判别器的输出大小为[𝑏, 1],类内部没有使用 Sigmoid 激活函数,通过 Sigmoid 激活函数后可获得𝑏个样本属于真实样本的概率
 

三、网络装配与训练

判别网络的训练目标是最大化ℒ(𝐷, 𝐺)函数,使得真实样本预测为真的概率接近于 1,生成样本预测为真的概率接近于 0。将判断器的误差函数实现在 d_loss_fn 函数中, 将所有真实样本标注为 1, 所有生成样本标注为 0,并通过最小化对应的交叉熵损失函数来实现最大化ℒ(𝐷, 𝐺)函数

def celoss_ones(logits):
    # 计算属于与标签1的交叉熵
    y = tf.ones_like(logits)
    loss = keras.losses.binary_crossentropy(y, logits, from_logits=True)
    return tf.reduce_mean(loss)

def celoss_zeros(logits):
    # 计算属于标签0的交叉熵
    y = tf.zeros_like(logits)
    loss = keras.losses.binary_crossentropy(y, logits, from_logits=True)
    return loss

def d_loss_fn(generator, discriminator, batch_z, batch_x, training):
    # 计算判别器的误差函数
    # 采样生成图片
    fake_image = generator(batch_z, training)
    # 判定生成图片
    d_fake_logits = discriminator(fake_image, training)
    # 判断真实图片
    d_real_logits = discriminator(batch_x, training)
    # 真实图片与1之间的误差
    d_loss_real = celoss_ones(d_real_logits)
    # 生成图片与0之间的误差
    d_loss_fake = celoss_zeros(d_fake_logits)
    # 合并误差
    loss = d_loss_fake + d_loss_real
    return loss


def g_loss_fn(generator, discriminator, batch_z, training):
    # 采样生成图片
    fake_image = generator(batch_z, training)
    # 在训练生成网络使,需要迫使生成图片判定为真
    d_fake_logits = discriminator(fake_image, training)
    # 计算生成图片与1之间的误差
    loss = celoss_ones(d_fake_logits)

    return loss

celoss_ones 函数计算当前预测概率与标签 1 之间的交叉熵损失,celoss_zeros 函数计算当前预测概率与标签 0 之间的交叉熵损失
 

生成网络的训练目标是最小化ℒ(𝐷, 𝐺)目标函数,由于真实样本与生成器无关,因此误差函数只需要考虑最小化𝔼𝒛~𝑝𝑧(∙)log (1 - 𝐷𝜃(𝐺𝜙(𝒛)))项即可。可以通过将生成的样本标注为 1,最小化此时的交叉熵误差。需要注意的是,在反向传播误差的过程中,判别器也参与了计算图的构建,但是此阶段只需要更新生成器网络参数,而不更新判别器的网络参数。
 

网络装配:创建生成网络和判别网络,并分别创建对应的优化器和学习率

    generator = Generator()   # 创建生成器
    generator.build(input_shape=(4, z_dim))
    discriminator = Discriminator()  # 创建判别器
    discriminator.build(input_shape=(4, 64, 64, 3))

    # 分别为生成器和判别器创建优化器
    g_optimizer = keras.optimizers.Adam(learning_rate=learning_rate, beta_1=0.5)
    d_optimizer = keras.optimizers.Adam(learning_rate=learning_rate, beta_1=0.5)
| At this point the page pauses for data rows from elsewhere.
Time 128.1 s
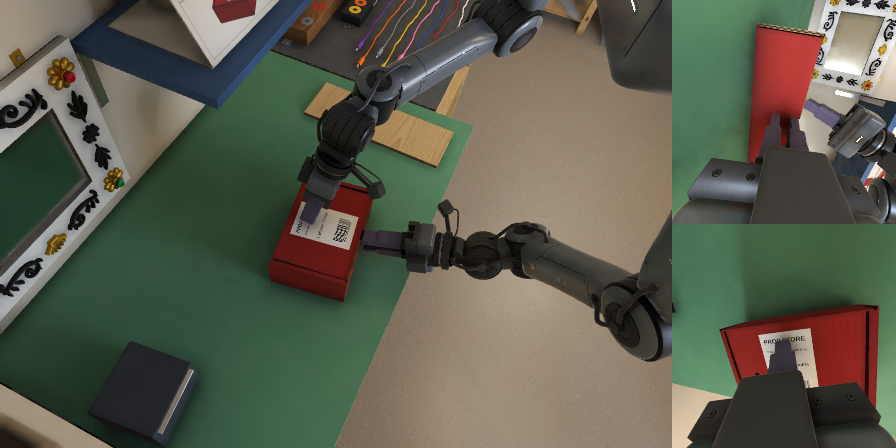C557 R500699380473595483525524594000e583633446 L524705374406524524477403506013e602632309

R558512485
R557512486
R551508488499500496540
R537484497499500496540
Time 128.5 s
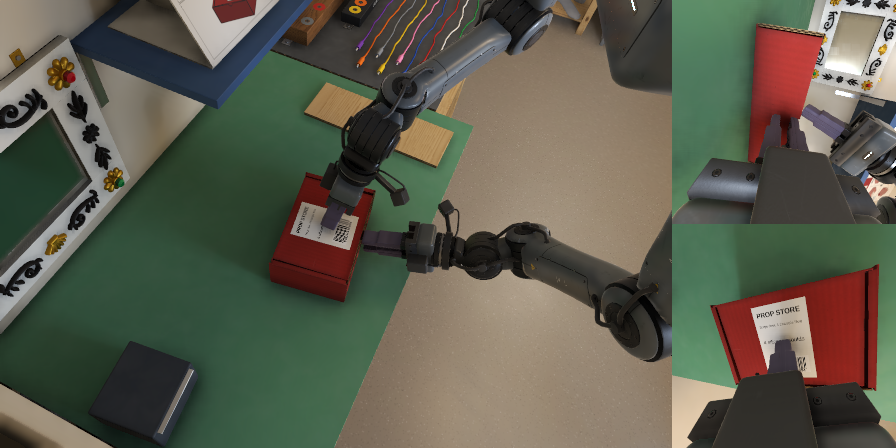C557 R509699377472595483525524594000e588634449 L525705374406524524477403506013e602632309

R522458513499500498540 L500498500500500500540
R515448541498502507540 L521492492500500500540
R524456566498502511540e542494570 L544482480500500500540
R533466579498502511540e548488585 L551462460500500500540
在每个 Epoch, 首先从先验分布𝑝 (∙)中随机采样隐藏向量,从真实数据集中随机采样真实图片,通过生成器和判别器计算判别器网络的损失,并优化判别器网络参数𝜃在训练生成器时,需要借助于判别器来计算误差,但是只计算生成器的梯度信息并更新𝜙

    for epoch in range(epochs):   # 训练epochs次
        # 训练判别器
        for _ in range(5):
            # 采样隐藏向量
            batch_z = tf.random.normal([batch_size, z_dim])
            batch_x = next(db_iter)  # 采样真实图片
            # 判别器向前计算
            with tf.GradientTape() as tape:
                d_loss = d_loss_fn(generator, discriminator, batch_z, batch_x, training)
            grads = tape.gradient(d_loss, discriminator.trainable_variables)
            d_optimizer.apply_gradients(zip(grads, discriminator.trainable_variables))

            # 采样隐藏向量
            batch_z = tf.random.normal([batch_size, z_dim])
            batch_x = next(db_iter)  # 采样真实图片
            # 生成器向前计算
            with tf.GradientTape() as tape:
                g_loss = g_loss_fn(generator, discriminator, batch_z, training)
            grads = tape.gradient(g_loss, generator.trainable_variables)
            g_optimizer.apply_gradients(zip(grads, generator.trainable_variables))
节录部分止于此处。